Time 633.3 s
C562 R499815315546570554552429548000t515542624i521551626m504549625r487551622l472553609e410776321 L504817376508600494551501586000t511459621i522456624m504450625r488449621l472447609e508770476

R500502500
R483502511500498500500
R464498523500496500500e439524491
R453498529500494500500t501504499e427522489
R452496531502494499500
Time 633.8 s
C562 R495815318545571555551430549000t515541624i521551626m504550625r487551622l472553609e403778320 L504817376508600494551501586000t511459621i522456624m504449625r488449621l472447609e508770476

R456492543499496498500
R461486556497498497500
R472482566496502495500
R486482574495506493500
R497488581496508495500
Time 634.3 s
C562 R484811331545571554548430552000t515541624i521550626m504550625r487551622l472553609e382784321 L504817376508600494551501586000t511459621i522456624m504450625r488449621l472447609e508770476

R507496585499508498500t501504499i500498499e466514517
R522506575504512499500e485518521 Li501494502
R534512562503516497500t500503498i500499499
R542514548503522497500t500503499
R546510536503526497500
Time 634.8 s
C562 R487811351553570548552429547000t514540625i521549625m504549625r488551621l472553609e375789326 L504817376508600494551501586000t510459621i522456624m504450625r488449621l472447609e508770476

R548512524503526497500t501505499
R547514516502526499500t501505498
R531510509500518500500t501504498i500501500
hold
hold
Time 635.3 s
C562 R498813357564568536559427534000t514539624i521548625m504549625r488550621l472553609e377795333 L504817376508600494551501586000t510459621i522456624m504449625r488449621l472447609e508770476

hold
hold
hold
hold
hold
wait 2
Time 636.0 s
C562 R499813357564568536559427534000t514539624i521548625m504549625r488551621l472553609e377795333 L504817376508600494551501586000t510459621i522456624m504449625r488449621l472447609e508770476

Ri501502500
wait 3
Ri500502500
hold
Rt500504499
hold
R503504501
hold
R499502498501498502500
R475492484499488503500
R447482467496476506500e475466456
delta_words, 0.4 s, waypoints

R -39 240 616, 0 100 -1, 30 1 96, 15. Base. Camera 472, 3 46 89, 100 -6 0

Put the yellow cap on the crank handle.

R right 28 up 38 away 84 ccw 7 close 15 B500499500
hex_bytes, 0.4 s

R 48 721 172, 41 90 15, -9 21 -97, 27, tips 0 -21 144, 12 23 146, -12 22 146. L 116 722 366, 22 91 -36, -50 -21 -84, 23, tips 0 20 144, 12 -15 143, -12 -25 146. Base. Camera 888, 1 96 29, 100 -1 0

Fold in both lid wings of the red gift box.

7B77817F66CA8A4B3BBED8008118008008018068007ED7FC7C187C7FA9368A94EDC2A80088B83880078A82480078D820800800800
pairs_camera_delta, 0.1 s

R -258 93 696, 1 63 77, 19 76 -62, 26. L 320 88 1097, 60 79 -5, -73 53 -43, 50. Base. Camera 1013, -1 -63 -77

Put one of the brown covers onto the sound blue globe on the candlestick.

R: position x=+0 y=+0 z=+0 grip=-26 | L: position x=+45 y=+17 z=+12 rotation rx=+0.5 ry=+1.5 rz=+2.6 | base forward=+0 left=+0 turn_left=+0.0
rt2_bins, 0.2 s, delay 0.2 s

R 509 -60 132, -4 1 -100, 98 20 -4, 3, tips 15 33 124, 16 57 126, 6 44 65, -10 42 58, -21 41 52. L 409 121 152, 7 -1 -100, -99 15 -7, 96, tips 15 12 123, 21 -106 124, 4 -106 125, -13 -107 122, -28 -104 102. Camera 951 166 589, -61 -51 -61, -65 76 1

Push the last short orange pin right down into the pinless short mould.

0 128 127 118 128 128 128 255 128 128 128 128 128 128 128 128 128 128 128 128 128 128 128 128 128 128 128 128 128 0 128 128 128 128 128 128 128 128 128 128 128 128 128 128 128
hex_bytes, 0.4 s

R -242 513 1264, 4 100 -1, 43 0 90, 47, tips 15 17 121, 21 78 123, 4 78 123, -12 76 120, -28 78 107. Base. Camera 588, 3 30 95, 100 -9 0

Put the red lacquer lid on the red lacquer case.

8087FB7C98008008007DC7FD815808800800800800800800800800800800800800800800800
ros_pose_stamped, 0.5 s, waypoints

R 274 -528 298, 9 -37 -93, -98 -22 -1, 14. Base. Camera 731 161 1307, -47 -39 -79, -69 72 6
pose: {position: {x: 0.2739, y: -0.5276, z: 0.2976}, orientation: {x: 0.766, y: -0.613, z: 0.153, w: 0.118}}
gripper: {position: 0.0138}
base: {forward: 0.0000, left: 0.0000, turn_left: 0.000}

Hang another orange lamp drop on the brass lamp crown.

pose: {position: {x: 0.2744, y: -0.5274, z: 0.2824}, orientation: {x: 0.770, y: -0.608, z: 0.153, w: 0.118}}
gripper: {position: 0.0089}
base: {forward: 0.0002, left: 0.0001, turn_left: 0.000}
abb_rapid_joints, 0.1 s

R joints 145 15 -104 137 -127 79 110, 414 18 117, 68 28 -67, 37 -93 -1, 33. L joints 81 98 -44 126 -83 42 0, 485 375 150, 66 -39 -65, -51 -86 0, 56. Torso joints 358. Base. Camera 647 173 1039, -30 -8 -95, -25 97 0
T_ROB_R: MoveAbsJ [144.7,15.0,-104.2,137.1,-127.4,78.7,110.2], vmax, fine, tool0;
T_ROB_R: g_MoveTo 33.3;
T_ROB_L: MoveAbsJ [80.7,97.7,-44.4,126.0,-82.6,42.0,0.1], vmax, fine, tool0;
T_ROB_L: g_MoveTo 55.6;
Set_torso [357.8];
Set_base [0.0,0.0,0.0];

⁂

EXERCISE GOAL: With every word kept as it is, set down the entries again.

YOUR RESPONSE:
Time 633.3 s
C562 R499815315546570554552429548000t515542624i521551626m504549625r487551622l472553609e410776321 L504817376508600494551501586000t511459621i522456624m504450625r488449621l472447609e508770476

R500502500
R483502511500498500500
R464498523500496500500e439524491
R453498529500494500500t501504499e427522489
R452496531502494499500
Time 633.8 s
C562 R495815318545571555551430549000t515541624i521551626m504550625r487551622l472553609e403778320 L504817376508600494551501586000t511459621i522456624m504449625r488449621l472447609e508770476

R456492543499496498500
R461486556497498497500
R472482566496502495500
R486482574495506493500
R497488581496508495500
Time 634.3 s
C562 R484811331545571554548430552000t515541624i521550626m504550625r487551622l472553609e382784321 L504817376508600494551501586000t511459621i522456624m504450625r488449621l472447609e508770476

R507496585499508498500t501504499i500498499e466514517
R522506575504512499500e485518521 Li501494502
R534512562503516497500t500503498i500499499
R542514548503522497500t500503499
R546510536503526497500
Time 634.8 s
C562 R487811351553570548552429547000t514540625i521549625m504549625r488551621l472553609e375789326 L504817376508600494551501586000t510459621i522456624m504450625r488449621l472447609e508770476

R548512524503526497500t501505499
R547514516502526499500t501505498
R531510509500518500500t501504498i500501500
hold
hold
Time 635.3 s
C562 R498813357564568536559427534000t514539624i521548625m504549625r488550621l472553609e377795333 L504817376508600494551501586000t510459621i522456624m504449625r488449621l472447609e508770476

hold
hold
hold
hold
hold
wait 2
Time 636.0 s
C562 R499813357564568536559427534000t514539624i521548625m504549625r488551621l472553609e377795333 L504817376508600494551501586000t510459621i522456624m504449625r488449621l472447609e508770476

Ri501502500
wait 3
Ri500502500
hold
Rt500504499
hold
R503504501
hold
R499502498501498502500
R475492484499488503500
R447482467496476506500e475466456
delta_words, 0.4 s, waypoints

R -39 240 616, 0 100 -1, 30 1 96, 15. Base. Camera 472, 3 46 89, 100 -6 0

Put the yellow cap on the crank handle.

R right 28 up 38 away 84 ccw 7 close 15 B500499500
hex_bytes, 0.4 s

R 48 721 172, 41 90 15, -9 21 -97, 27, tips 0 -21 144, 12 23 146, -12 22 146. L 116 722 366, 22 91 -36, -50 -21 -84, 23, tips 0 20 144, 12 -15 143, -12 -25 146. Base. Camera 888, 1 96 29, 100 -1 0

Fold in both lid wings of the red gift box.

7B77817F66CA8A4B3BBED8008118008008018068007ED7FC7C187C7FA9368A94EDC2A80088B83880078A82480078D820800800800
pairs_camera_delta, 0.1 s

R -258 93 696, 1 63 77, 19 76 -62, 26. L 320 88 1097, 60 79 -5, -73 53 -43, 50. Base. Camera 1013, -1 -63 -77

Put one of the brown covers onto the sound blue globe on the candlestick.

R: position x=+0 y=+0 z=+0 grip=-26 | L: position x=+45 y=+17 z=+12 rotation rx=+0.5 ry=+1.5 rz=+2.6 | base forward=+0 left=+0 turn_left=+0.0
rt2_bins, 0.2 s, delay 0.2 s

R 509 -60 132, -4 1 -100, 98 20 -4, 3, tips 15 33 124, 16 57 126, 6 44 65, -10 42 58, -21 41 52. L 409 121 152, 7 -1 -100, -99 15 -7, 96, tips 15 12 123, 21 -106 124, 4 -106 125, -13 -107 122, -28 -104 102. Camera 951 166 589, -61 -51 -61, -65 76 1

Push the last short orange pin right down into the pinless short mould.

0 128 127 118 128 128 128 255 128 128 128 128 128 128 128 128 128 128 128 128 128 128 128 128 128 128 128 128 128 0 128 128 128 128 128 128 128 128 128 128 128 128 128 128 128
hex_bytes, 0.4 s

R -242 513 1264, 4 100 -1, 43 0 90, 47, tips 15 17 121, 21 78 123, 4 78 123, -12 76 120, -28 78 107. Base. Camera 588, 3 30 95, 100 -9 0

Put the red lacquer lid on the red lacquer case.

8087FB7C98008008007DC7FD815808800800800800800800800800800800800800800800800
ros_pose_stamped, 0.5 s, waypoints

R 274 -528 298, 9 -37 -93, -98 -22 -1, 14. Base. Camera 731 161 1307, -47 -39 -79, -69 72 6
pose: {position: {x: 0.2739, y: -0.5276, z: 0.2976}, orientation: {x: 0.766, y: -0.613, z: 0.153, w: 0.118}}
gripper: {position: 0.0138}
base: {forward: 0.0000, left: 0.0000, turn_left: 0.000}

Hang another orange lamp drop on the brass lamp crown.

pose: {position: {x: 0.2744, y: -0.5274, z: 0.2824}, orientation: {x: 0.770, y: -0.608, z: 0.153, w: 0.118}}
gripper: {position: 0.0089}
base: {forward: 0.0002, left: 0.0001, turn_left: 0.000}
abb_rapid_joints, 0.1 s

R joints 145 15 -104 137 -127 79 110, 414 18 117, 68 28 -67, 37 -93 -1, 33. L joints 81 98 -44 126 -83 42 0, 485 375 150, 66 -39 -65, -51 -86 0, 56. Torso joints 358. Base. Camera 647 173 1039, -30 -8 -95, -25 97 0
T_ROB_R: MoveAbsJ [144.7,15.0,-104.2,137.1,-127.4,78.7,110.2], vmax, fine, tool0;
T_ROB_R: g_MoveTo 33.3;
T_ROB_L: MoveAbsJ [80.7,97.7,-44.4,126.0,-82.6,42.0,0.1], vmax, fine, tool0;
T_ROB_L: g_MoveTo 55.6;
Set_torso [357.8];
Set_base [0.0,0.0,0.0];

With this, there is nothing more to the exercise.